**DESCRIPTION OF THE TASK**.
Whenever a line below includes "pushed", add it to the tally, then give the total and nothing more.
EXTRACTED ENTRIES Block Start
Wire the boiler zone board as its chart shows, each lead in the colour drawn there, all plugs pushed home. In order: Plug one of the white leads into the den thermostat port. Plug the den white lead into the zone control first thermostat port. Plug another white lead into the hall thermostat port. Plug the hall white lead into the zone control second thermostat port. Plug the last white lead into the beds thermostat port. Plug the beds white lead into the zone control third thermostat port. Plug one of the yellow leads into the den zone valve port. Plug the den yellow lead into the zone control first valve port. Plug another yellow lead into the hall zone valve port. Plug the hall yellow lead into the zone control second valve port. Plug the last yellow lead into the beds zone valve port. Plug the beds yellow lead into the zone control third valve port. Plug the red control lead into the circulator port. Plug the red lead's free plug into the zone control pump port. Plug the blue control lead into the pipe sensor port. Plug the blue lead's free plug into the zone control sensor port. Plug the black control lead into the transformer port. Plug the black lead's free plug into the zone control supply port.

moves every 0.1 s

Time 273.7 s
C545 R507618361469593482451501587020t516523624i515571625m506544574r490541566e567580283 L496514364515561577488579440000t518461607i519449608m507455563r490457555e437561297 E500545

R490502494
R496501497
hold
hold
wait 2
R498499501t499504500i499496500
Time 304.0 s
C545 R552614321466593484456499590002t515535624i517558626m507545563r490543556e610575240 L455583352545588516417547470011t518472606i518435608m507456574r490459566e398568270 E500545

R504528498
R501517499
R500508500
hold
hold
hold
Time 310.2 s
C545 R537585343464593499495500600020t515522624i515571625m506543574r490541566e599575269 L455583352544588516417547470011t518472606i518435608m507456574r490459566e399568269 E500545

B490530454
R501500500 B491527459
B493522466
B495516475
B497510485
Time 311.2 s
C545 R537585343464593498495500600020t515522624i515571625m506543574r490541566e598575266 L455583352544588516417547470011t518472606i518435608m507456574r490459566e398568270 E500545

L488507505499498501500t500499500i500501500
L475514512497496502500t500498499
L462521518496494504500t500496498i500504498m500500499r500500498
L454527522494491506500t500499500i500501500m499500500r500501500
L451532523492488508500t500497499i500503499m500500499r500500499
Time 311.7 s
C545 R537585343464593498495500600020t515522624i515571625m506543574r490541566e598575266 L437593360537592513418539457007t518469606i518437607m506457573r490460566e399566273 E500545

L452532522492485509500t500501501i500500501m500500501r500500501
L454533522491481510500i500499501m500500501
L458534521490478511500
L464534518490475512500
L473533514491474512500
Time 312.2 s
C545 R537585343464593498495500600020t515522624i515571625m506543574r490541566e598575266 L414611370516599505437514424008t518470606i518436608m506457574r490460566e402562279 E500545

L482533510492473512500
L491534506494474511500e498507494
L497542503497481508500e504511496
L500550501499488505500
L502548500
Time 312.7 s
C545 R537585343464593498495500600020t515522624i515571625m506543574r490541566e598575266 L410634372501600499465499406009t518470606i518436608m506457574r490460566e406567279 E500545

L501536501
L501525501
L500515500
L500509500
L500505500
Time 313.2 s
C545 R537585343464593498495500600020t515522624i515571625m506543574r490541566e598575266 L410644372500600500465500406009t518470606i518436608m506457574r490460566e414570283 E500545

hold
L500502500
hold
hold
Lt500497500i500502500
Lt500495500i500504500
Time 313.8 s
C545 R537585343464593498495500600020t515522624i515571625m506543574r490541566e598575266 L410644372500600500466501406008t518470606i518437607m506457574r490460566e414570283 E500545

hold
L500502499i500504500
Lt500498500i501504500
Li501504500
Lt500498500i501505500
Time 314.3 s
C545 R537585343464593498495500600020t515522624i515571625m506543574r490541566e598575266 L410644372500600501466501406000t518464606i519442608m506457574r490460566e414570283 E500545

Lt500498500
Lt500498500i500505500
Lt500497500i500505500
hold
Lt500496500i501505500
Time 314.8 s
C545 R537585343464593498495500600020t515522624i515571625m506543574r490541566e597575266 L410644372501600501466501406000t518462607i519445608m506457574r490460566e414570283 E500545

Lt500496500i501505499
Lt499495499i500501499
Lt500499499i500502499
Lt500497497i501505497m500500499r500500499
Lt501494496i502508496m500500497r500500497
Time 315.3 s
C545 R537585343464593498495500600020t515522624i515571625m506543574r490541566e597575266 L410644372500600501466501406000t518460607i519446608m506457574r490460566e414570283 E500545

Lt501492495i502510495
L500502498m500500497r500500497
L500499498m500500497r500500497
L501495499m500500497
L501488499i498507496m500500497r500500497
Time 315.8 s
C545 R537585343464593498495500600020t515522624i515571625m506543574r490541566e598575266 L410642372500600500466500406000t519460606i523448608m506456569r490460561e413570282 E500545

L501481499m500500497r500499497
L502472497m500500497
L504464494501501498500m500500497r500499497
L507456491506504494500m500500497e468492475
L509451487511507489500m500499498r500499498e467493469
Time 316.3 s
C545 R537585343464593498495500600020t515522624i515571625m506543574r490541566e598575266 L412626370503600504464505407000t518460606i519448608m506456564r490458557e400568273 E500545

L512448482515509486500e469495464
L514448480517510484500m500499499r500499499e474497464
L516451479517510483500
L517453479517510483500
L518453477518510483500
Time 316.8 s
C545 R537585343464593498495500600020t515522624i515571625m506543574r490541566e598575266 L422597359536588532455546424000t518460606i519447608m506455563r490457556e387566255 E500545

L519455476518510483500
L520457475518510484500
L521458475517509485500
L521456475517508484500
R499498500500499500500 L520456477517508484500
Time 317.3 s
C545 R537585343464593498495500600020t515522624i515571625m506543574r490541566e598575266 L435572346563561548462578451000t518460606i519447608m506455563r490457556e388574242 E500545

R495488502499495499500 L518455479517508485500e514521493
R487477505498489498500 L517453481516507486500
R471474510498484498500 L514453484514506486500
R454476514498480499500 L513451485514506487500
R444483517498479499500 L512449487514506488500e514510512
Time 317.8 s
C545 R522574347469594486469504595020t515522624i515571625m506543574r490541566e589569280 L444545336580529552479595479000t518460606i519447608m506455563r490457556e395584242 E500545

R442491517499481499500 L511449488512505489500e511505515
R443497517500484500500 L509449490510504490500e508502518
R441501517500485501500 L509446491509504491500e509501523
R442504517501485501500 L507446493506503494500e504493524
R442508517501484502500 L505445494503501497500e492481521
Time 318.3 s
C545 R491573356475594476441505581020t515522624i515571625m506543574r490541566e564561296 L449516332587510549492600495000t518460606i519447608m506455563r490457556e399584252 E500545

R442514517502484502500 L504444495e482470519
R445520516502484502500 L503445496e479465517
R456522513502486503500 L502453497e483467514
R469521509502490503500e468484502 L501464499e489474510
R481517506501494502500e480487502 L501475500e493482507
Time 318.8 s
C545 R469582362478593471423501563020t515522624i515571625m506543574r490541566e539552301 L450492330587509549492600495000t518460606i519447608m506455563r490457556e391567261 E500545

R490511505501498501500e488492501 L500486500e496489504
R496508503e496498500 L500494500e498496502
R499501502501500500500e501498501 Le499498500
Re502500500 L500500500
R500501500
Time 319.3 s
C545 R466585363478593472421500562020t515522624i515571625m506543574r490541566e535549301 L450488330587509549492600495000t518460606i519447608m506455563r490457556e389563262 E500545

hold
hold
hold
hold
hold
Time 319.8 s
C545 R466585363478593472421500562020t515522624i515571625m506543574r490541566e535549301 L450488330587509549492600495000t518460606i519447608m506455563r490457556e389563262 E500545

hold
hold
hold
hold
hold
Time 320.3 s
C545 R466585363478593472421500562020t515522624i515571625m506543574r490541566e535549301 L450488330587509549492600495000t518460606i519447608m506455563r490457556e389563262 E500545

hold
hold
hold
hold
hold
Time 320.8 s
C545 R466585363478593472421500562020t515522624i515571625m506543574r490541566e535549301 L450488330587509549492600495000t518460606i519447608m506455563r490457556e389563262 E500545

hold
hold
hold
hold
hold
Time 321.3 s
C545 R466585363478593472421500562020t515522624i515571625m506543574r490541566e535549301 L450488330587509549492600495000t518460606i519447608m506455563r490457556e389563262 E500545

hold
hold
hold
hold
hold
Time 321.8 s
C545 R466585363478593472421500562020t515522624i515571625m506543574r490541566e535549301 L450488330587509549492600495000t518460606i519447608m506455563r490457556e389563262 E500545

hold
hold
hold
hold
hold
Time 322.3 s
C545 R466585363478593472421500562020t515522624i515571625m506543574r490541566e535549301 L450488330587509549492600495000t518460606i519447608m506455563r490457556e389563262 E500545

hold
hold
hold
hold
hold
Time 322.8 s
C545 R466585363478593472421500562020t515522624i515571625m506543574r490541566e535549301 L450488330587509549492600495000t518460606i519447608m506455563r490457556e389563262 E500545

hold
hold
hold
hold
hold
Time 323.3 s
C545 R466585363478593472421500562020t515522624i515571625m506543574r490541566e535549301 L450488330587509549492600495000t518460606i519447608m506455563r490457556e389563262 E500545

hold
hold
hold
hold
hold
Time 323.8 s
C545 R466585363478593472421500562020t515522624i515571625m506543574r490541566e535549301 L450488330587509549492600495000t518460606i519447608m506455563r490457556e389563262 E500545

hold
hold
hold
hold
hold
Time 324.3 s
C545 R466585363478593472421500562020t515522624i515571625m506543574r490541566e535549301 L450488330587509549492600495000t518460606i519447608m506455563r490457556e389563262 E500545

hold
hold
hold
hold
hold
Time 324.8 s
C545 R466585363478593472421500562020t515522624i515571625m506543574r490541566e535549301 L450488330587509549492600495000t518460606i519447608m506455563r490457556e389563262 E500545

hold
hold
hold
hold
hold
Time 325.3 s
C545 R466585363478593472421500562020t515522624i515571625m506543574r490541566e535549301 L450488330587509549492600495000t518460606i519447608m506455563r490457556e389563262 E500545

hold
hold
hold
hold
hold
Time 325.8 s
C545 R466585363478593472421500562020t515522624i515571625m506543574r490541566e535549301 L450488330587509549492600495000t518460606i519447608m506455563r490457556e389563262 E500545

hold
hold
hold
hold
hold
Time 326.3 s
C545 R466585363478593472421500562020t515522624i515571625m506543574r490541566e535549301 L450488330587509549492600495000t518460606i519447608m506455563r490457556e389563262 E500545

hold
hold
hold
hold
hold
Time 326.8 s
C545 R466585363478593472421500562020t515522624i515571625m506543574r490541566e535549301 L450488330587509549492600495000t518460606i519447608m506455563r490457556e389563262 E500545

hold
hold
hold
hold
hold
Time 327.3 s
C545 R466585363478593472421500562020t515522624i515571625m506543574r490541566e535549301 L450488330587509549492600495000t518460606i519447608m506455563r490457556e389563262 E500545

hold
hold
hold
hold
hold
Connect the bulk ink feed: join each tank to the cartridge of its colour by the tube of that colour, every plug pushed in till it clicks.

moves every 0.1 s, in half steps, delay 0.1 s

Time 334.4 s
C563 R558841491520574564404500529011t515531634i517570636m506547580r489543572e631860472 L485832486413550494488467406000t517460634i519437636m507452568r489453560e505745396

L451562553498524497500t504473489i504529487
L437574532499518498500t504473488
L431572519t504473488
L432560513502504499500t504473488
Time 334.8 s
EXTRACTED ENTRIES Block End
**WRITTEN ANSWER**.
2